In the early 1970s, Zaltzberg also worked as the general manager of the Mayfair Theatre, a Yiddish theatre company in the Mayfair Hotel in midtown. Since Zaltzberg knew Yiddish, she brought in audiences from the surrounding areas.

=== Raisin ===

Soon after Hansberry died, Nemiroff chose a treatment for a musical version of Raisin from composer Judd Woldin and lyricist Robert Brittan. It then took seven years to get the interest and backing from producers. The musical had its pre-Broadway opening at D.C.’s Arena Stage in the spring of 1973. After another pre-Broadway tryout in Philadelphia, the show opened on Broadway on October 18, 1973.

Clive Barnes wrote in The New York Times in October 1973: "The present book by Robert Nemiroff and Charlotte Zaltzberg is perhaps even better than the play. It retains all of Miss Hansberry’s finest dramatic encounters with the dialogue, as cutting and as honest as ever, intact. But the shaping of the piece is slightly firmer and better." Later in the review he wrote: “In a sense the score (music by Judd Wolden and lyrics by Robert Brittan) for Raisin is not the most important aspect of the show…. You hardly notice this—or at least you only notice it in passing—not only because of the exceptionally superior book, but also the enormous strength of the staging and the performance.”

== Illness and death ==

During Raisin's run at Arena Stage, Zaltzberg was diagnosed with inoperable breast cancer.
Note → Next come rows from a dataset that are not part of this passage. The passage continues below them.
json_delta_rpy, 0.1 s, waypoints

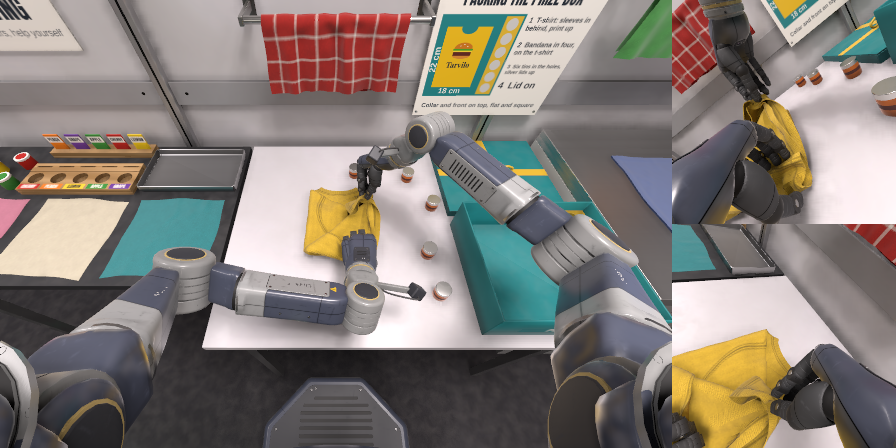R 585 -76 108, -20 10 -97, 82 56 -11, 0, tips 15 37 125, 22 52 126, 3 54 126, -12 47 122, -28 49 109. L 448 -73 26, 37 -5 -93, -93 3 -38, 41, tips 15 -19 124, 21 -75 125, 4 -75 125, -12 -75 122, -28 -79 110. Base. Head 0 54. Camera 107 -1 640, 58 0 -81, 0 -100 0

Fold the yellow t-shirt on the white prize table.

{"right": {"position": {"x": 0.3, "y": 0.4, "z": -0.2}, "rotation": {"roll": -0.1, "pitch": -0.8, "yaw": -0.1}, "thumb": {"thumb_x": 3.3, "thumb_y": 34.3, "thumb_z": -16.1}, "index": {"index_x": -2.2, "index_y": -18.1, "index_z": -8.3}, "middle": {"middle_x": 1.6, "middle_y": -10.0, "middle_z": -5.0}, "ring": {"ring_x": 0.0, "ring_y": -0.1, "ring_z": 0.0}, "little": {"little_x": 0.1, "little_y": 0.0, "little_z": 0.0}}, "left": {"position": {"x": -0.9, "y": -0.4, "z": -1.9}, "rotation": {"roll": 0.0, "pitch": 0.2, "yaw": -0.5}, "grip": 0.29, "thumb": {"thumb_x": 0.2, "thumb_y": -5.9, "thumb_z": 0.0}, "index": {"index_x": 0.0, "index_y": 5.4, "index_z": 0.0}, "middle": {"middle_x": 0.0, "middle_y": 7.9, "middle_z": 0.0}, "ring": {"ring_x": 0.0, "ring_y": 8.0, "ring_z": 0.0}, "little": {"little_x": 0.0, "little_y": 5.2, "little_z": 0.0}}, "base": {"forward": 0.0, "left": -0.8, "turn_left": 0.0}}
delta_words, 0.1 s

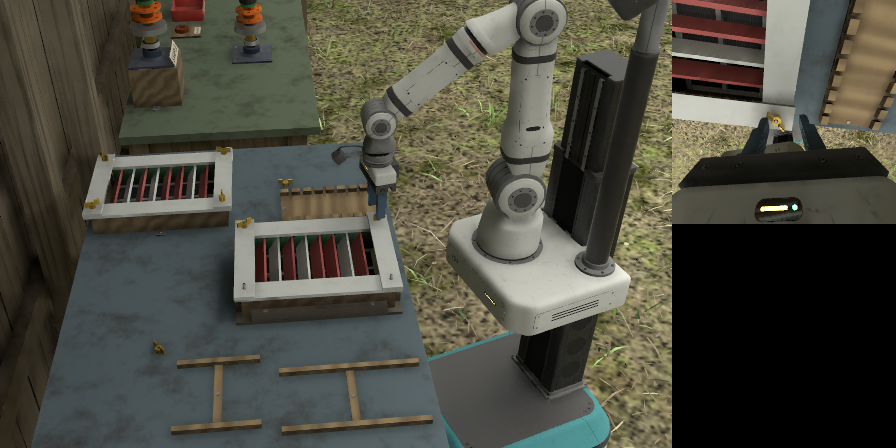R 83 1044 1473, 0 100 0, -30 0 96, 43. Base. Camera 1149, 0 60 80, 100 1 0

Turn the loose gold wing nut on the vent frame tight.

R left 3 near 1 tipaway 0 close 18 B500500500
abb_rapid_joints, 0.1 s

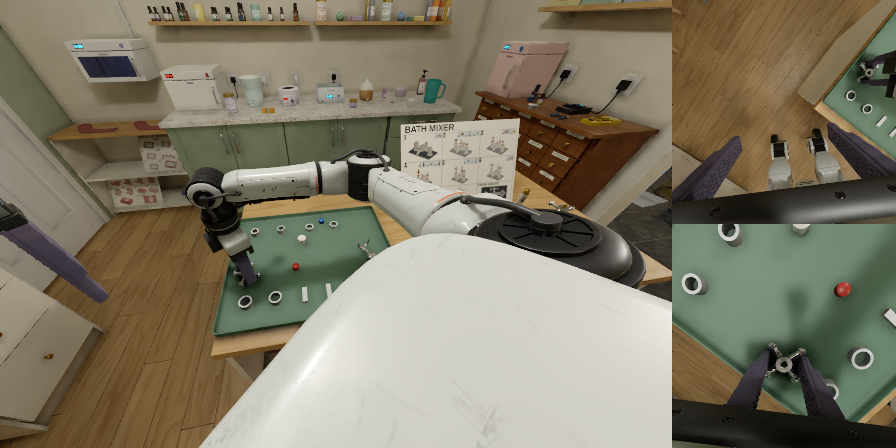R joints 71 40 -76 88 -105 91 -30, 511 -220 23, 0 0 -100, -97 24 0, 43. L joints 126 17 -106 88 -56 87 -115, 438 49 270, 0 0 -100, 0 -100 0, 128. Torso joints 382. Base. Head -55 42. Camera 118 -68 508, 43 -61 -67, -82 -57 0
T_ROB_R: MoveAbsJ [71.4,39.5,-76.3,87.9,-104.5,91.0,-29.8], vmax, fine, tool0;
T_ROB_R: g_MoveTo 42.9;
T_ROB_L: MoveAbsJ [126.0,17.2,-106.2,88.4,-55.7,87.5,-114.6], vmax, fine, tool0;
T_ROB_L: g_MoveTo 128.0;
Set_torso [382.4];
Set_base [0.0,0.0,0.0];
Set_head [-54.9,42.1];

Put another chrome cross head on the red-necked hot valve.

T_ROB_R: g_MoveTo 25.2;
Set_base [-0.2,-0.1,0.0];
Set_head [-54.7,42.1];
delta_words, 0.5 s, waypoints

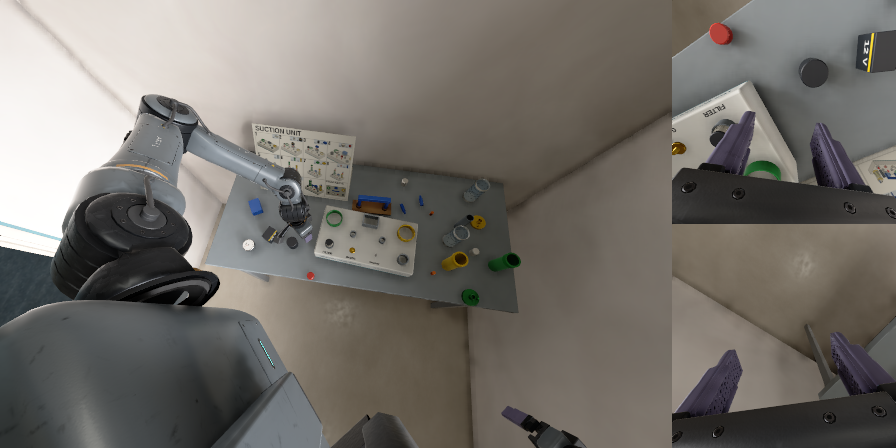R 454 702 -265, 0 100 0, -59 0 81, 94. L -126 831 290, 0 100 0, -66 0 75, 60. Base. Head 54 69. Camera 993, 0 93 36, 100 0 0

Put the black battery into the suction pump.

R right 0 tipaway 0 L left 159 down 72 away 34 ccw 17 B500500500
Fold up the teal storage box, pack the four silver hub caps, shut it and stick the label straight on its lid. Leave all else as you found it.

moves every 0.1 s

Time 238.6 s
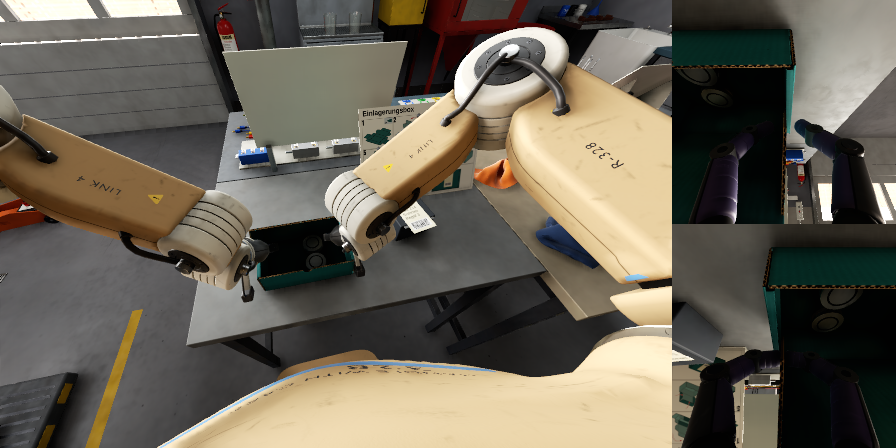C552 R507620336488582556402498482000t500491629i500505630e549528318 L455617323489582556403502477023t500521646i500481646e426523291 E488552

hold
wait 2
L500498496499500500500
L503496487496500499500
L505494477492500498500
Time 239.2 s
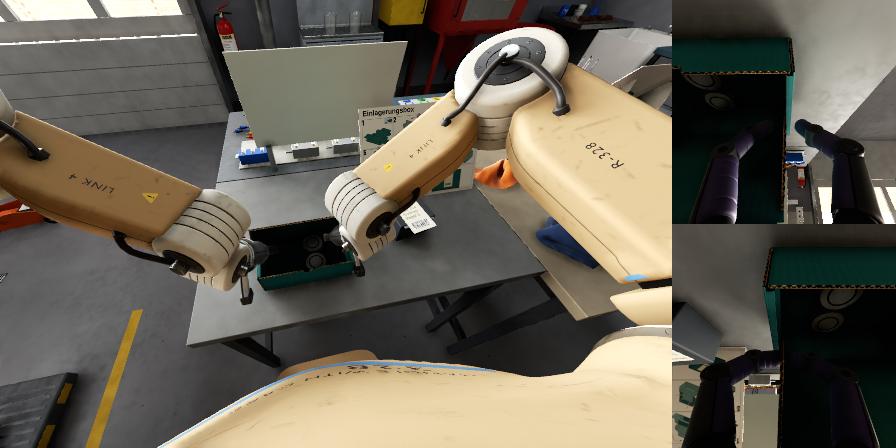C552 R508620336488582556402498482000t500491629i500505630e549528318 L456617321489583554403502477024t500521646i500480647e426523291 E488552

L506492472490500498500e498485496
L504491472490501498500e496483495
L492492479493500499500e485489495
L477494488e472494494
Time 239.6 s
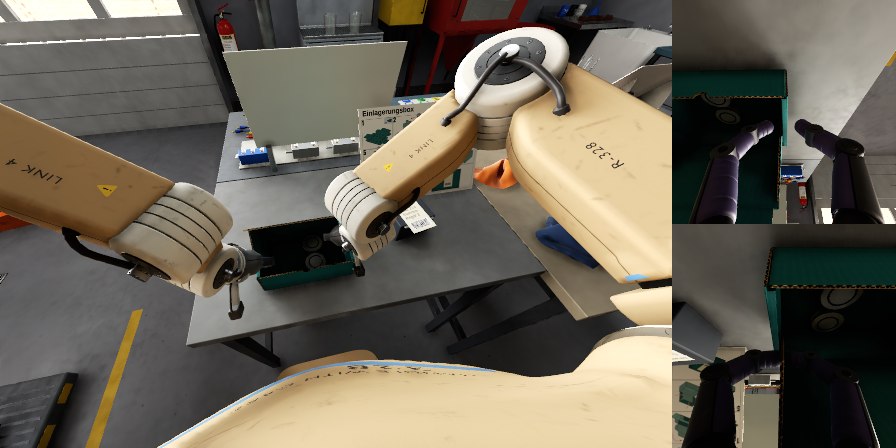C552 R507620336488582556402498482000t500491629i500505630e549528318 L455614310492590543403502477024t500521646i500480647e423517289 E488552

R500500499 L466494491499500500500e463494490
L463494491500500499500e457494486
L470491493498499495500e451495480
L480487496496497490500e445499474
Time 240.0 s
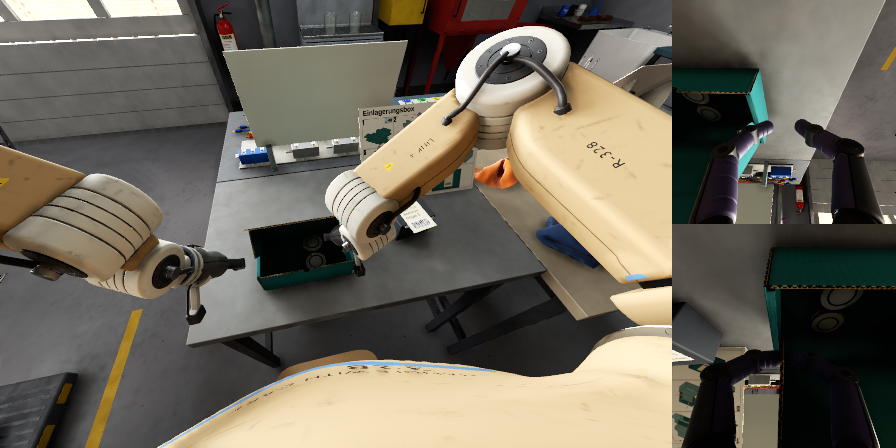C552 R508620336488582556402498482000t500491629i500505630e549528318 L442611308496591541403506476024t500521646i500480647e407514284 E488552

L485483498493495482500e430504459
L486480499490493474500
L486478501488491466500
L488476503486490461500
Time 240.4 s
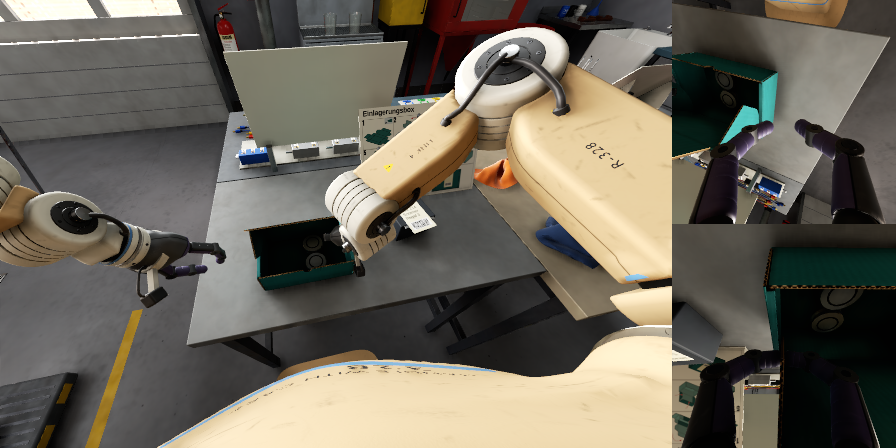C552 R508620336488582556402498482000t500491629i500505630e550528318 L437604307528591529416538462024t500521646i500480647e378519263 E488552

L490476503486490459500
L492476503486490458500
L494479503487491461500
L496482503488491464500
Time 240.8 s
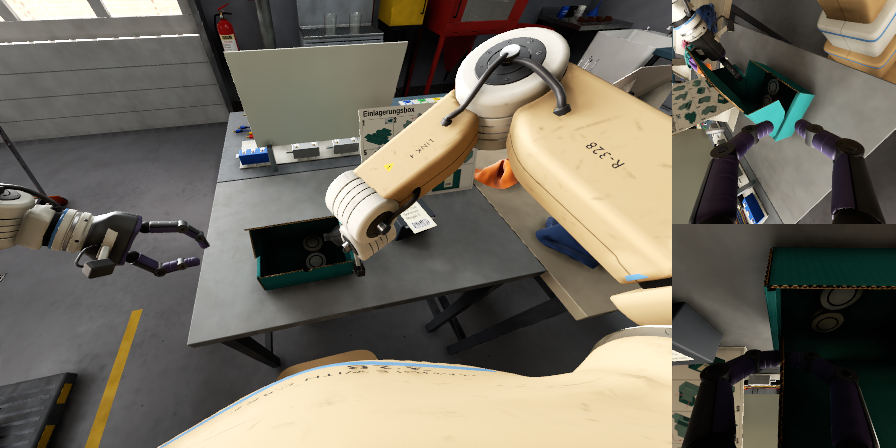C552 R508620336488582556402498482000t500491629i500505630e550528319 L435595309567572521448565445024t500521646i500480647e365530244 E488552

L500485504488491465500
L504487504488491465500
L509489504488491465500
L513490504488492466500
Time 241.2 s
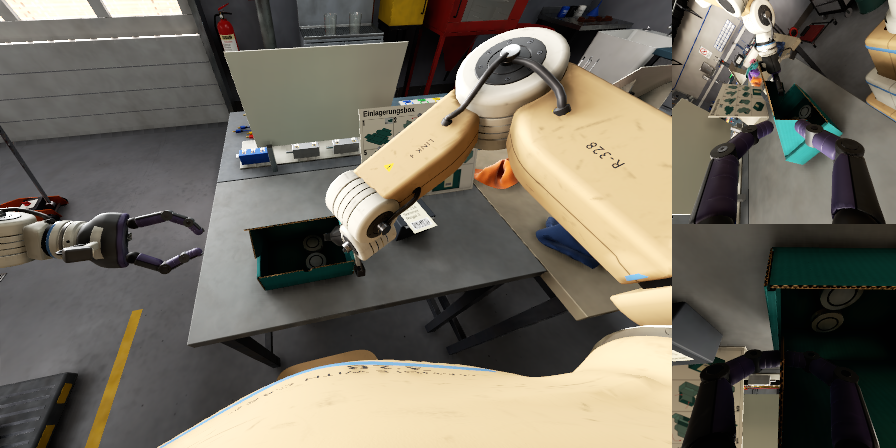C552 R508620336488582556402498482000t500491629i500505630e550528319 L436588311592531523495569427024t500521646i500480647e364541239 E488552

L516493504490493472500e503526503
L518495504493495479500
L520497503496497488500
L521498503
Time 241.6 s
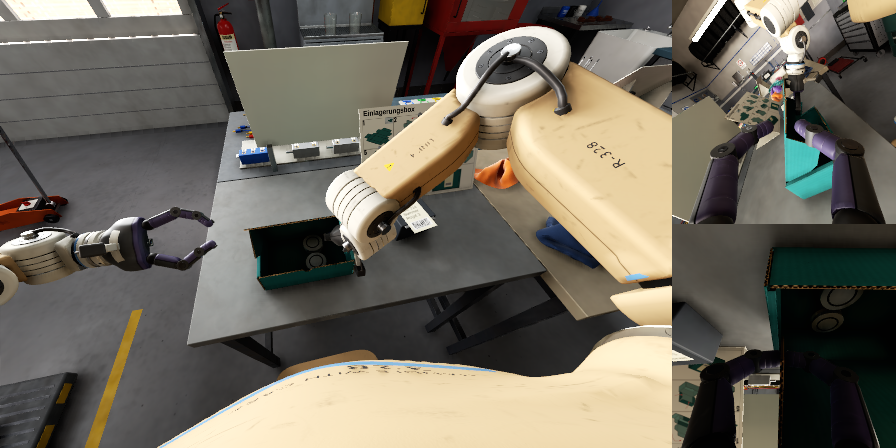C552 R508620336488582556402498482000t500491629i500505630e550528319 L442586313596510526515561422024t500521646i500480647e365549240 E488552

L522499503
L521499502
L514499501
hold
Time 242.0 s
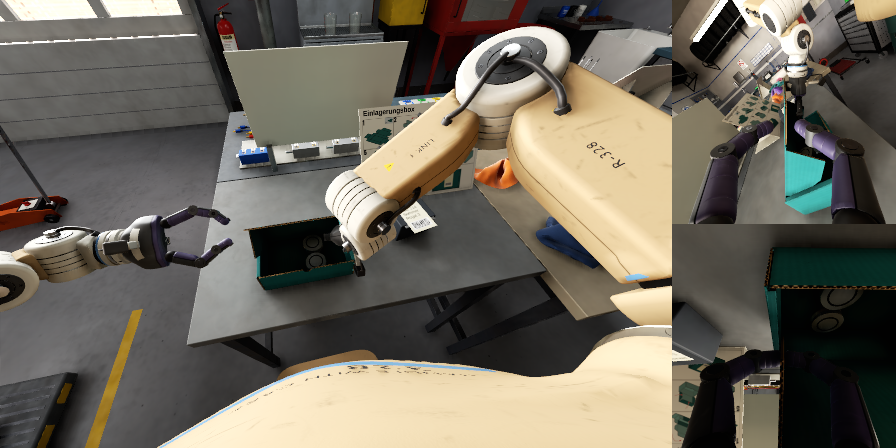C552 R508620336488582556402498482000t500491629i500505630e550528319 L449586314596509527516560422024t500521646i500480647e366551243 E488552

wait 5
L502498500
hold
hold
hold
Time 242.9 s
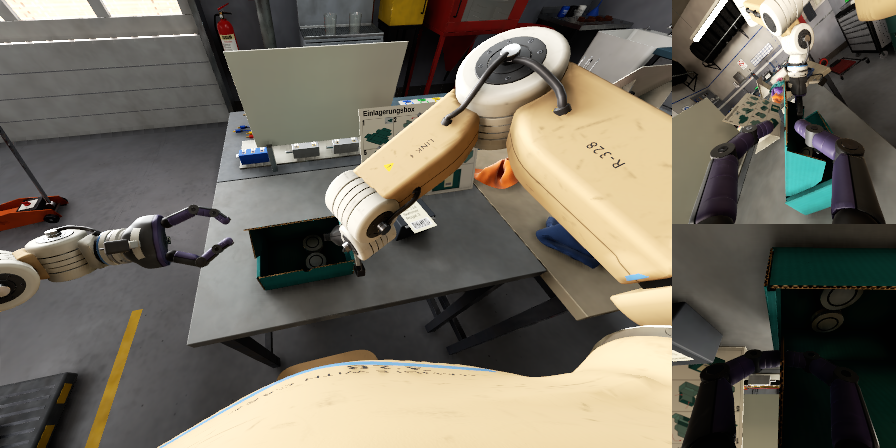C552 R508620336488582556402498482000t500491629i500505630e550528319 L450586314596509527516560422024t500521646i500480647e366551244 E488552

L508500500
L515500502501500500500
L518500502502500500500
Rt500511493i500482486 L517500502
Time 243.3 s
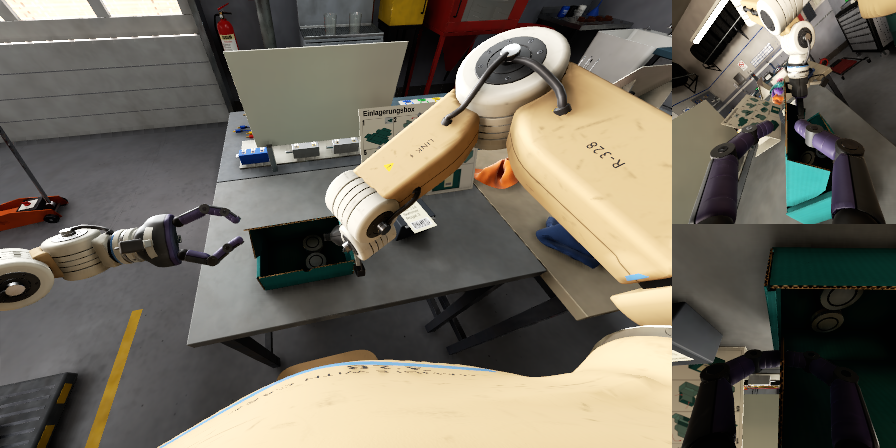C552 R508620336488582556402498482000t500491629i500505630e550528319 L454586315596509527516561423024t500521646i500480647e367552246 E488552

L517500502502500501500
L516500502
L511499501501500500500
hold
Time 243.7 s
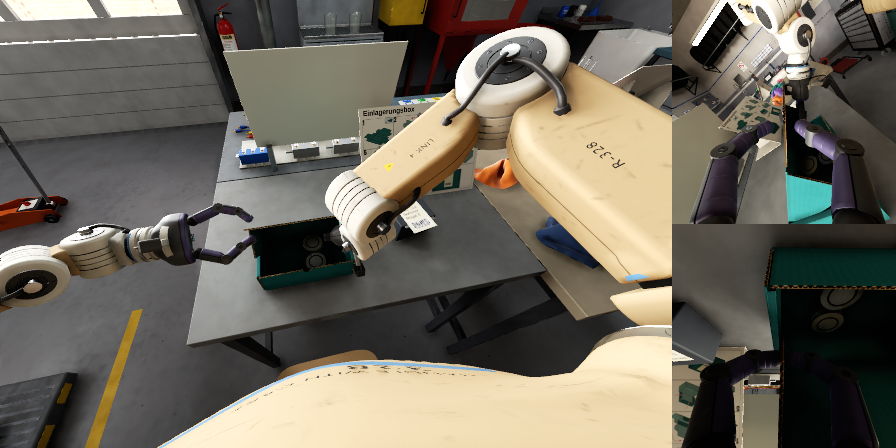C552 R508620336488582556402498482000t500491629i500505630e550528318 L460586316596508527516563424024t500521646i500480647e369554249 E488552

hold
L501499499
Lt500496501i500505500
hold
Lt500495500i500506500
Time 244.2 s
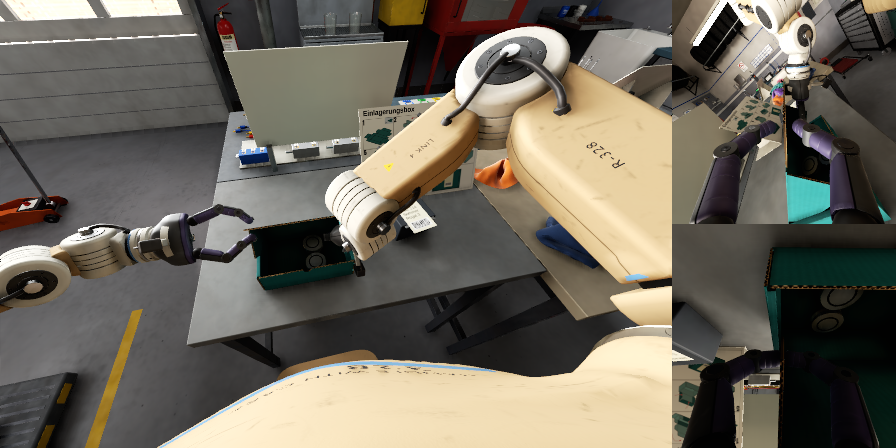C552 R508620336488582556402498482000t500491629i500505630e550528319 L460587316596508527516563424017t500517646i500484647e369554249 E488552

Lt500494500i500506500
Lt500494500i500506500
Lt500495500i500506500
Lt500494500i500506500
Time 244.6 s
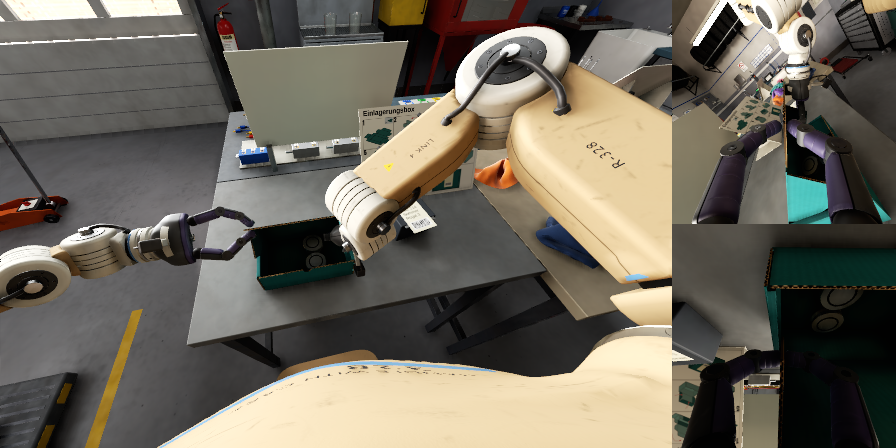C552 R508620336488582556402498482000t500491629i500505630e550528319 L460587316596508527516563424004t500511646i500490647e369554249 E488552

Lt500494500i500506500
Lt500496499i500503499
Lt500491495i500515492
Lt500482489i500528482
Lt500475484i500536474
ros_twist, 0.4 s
Her health declined immediately after Raisins opening in October, and she died on February 24, 1974 at the age of 49. The Raisin cast, crew, and producers participated in a memorial for her. The cast sang songs from the show, including the song “Measure the Valleys.”

After her death, Nemiroff wrote a letter to investors in which he informed those who were not aware that Zaltzberg had died. He wrote: “She was a woman of enormous talent and unfailing zest, with a rare and extraordinary competence appreciated by all who knew and loved her. There is a void that cannot be filled, but we will carry on in the tradition of unflagging spirit which Charlotte reflected. To Be Young, Gifted and Black; Sidney Brustein; Les Blancs: and now Raisin—to all of which she gave her creativity—are monuments to that spirit.”